Among the English beers, I was delighted to see the once-threatened Worthington White Shield. When I came to London forty years ago I discovered this sedimented beer with a flavor much like what I had made in Berkeley. (I had a cellar that maintained the right temperature and humidity the year round.) An English barman exhibited his skill, I was told, by pouring a White Shield without disturbing the sediment. Years later in Belgium I was introduced to a similar beer, but this time I was told to remove the cap, put my thumb over the top and shake it vigorously. De gustibus.
The evening was a salutary reminder that a fine beer should be savoured like a fine wine—you are not obliged to polish off the bottle at one go. The glasses provided, though tapered from the foot in beer-glass fashion, were the size of medium wine glasses.
But the most interesting discovery came when I started circulating from station to station, sampling cheeses and beers at random. With few exceptions, every cheese went at least acceptably with every beer—according to Janet Fletcher, "intolerable mismatches are rare." The key, I realized, lay in the fact that their very structure was complementary rather than contrasting.
Modern taste directs that we match the relative sweetness of most pre-dessert courses with a dry wine; this difficult task has lead to lengthy tomes on how to achieve the near-impossible.
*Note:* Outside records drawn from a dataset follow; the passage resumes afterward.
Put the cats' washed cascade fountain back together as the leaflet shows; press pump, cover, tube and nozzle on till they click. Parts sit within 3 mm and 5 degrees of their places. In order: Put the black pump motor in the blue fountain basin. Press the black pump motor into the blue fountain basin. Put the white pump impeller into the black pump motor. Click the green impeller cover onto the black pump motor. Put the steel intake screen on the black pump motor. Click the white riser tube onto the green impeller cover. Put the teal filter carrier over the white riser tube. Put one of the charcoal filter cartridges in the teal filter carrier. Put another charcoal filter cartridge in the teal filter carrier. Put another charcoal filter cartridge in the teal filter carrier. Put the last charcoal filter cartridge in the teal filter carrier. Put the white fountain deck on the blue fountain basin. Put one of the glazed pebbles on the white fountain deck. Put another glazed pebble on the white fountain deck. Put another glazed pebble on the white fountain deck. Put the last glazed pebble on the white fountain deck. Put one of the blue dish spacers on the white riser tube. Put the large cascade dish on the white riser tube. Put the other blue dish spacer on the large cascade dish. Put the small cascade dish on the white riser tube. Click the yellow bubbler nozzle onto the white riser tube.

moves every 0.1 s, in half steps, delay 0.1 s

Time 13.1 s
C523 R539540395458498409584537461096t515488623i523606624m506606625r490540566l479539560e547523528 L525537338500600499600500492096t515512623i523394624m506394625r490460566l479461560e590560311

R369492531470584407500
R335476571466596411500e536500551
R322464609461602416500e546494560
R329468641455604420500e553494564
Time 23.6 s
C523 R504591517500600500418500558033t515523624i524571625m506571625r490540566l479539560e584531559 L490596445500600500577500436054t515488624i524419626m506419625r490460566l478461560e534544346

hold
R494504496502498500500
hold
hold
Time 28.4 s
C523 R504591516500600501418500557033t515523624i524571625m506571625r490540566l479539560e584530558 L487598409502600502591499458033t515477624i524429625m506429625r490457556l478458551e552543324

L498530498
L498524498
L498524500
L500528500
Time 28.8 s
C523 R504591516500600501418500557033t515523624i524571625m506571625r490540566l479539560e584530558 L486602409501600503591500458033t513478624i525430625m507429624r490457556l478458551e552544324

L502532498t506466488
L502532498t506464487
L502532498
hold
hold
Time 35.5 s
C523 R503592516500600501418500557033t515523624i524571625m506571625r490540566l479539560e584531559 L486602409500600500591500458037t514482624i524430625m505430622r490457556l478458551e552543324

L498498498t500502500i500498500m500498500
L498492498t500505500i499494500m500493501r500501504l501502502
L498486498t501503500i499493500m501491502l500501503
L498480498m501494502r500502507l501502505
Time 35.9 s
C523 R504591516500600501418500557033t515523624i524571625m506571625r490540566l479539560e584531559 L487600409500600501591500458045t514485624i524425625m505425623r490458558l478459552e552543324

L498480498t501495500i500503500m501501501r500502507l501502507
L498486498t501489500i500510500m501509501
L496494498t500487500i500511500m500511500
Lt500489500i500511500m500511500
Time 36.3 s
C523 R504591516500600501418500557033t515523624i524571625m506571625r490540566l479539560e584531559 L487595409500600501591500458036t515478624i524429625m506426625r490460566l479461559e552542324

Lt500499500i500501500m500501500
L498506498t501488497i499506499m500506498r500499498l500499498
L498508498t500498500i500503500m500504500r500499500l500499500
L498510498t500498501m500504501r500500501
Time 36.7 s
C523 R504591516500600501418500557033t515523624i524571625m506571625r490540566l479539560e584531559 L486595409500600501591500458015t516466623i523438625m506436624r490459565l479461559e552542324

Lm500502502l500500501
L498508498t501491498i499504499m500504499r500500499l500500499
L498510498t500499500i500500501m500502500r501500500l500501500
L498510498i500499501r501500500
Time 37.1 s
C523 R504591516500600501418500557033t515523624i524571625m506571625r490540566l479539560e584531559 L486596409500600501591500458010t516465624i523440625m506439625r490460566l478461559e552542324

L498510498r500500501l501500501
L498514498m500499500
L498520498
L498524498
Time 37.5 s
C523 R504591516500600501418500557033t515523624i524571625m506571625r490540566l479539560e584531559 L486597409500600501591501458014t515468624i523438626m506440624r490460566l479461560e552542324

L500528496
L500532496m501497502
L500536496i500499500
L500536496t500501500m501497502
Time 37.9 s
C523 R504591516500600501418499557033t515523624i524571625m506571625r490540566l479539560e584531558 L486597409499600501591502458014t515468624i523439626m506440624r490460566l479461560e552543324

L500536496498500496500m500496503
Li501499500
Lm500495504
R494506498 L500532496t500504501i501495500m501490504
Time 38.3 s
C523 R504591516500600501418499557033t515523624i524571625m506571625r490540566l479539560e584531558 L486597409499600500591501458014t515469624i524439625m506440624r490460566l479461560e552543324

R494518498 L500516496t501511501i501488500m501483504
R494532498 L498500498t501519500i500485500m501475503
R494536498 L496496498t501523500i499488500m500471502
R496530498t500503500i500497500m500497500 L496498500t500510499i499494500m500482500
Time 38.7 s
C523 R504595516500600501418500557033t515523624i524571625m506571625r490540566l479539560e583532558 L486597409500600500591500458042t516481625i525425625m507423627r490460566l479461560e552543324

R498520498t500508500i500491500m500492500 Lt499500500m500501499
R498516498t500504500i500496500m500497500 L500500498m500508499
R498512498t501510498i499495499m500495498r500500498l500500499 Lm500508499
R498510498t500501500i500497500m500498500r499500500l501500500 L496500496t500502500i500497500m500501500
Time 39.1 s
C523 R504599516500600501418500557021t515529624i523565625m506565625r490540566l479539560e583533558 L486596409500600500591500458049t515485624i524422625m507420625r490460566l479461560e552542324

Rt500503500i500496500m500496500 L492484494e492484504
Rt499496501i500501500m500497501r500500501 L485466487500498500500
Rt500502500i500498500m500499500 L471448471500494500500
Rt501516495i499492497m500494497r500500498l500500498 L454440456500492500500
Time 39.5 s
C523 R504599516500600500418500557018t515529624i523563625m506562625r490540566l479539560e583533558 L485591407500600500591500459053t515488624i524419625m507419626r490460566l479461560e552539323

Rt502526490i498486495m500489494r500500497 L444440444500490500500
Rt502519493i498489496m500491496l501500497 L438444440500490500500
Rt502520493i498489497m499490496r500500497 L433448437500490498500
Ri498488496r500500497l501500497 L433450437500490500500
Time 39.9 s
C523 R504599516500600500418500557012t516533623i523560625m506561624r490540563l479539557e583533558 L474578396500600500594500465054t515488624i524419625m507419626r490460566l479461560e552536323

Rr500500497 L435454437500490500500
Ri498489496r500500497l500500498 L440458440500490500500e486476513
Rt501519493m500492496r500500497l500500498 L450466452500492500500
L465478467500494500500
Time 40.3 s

It is this frame of mind that has prepared us for the culinary acrobatics of molecular gastronomy, whose object is the paradoxical and spectacular marriage of incompatible opposites.
Nineteenth century tastes, on the other hand, dictated that the sweetness of the wine should complement the sweetness of the sauce, so that they would go harmoniously together. As a result, the finest German Rieslings, with their balance of sweetness and acidity, were even more highly prized than the French clarets, which required long maturation to overcome their tannic astringency. It was a cuisine in which the various components of a meal existed in harmony rather than slugging it out in a gastronomic war game.
In the course of the evening I learned a valuable lesson. As a part of my daily diet, I can no more afford the luxury of Paxton and Whitfield’s twenty-quid-a-kilo cheeses than I can knock back vintage claret; but the cheeses that fall within my budget can be paired with the best of bottled beers, costing rather less than a decent wine and sippable in modest quantities with equal or greater satisfaction. I can even reach for the bottle blindfolded, knowing that the odds will favor a complementary pairing. I prefer the simple life.
POSTSCRIPT: Sumeria, home of cheese and beer, was of course the area now included in southern Iraq. The Western superpowers are presently thanking their descendents in their own peculiar way. But the Iraqis, ancient and modern, are getting their revenge.
The great Sumerian discovery that changed the course of human history was irrigation. They did it so intensively that the accumulating salt ultimately made the soil infertile. Exit Sumeria.
The human race, having learned only half the lesson, has been repeating the cycle ever since, thus destroying an astronomical number of previously fertile acres. Runaway technology is rapidly emptying the ecological bank account. Will the last human left alive please turn off the tap?